Nuestra orografía corporal no es uniforme. Como decíamos, nuestras heridas físicas y hasta las emocionales quedan grabadas en el cuerpo. La memoria corporal se activa en diferentes situaciones, por lo que no es de extrañar que, en medio de la meditación, nos encontremos con un episodio agudo de tensión o que se manifieste aquel intenso dolor de espalda.

Acostumbrados a ser excesivamente literales, creemos que el dolor de rodilla está en la rodilla, y aplicando más tensión queremos reducirlo a la nada. Sin embargo, el dolor parece crecer con la resistencia interna, parece tener vida, una vida que no depende de nuestra voluntad. Misteriosamente, va y viene, da una coz o clava su aguijón para después desaparecer sin mediar aviso. Si se lo observa bien, el dolor no parece tener límites bien definidos: se irradia a otras zonas y llega a congelar el ánimo.

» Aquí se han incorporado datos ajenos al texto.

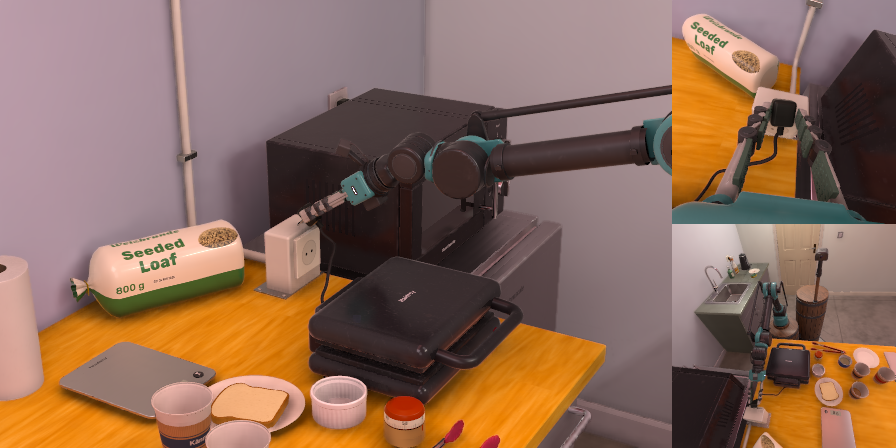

Es cierto que, sometidos a cierta presión, los tejidos corporales se resienten y pueden llegar a molestar, pero ese dolor tremendo que sentimos a veces no es de orden meramente físico; tiene, a todas luces, un componente emocional: está motivado por el miedo y por la resistencia al dolor. Ya de pequeños, todos hemos sentido la aguja intramuscular en el culete que nos ponían en la enfermería. Y la experiencia era diferente cuando relajábamos el glúteo o cuando lo apretábamos como actitud de defensa. Lo mismo pasa con esos puntos de tensión que sentimos en nuestro cuerpo. Cuanta más resistencia al dolor, más dolor, y el círculo se va agrandando…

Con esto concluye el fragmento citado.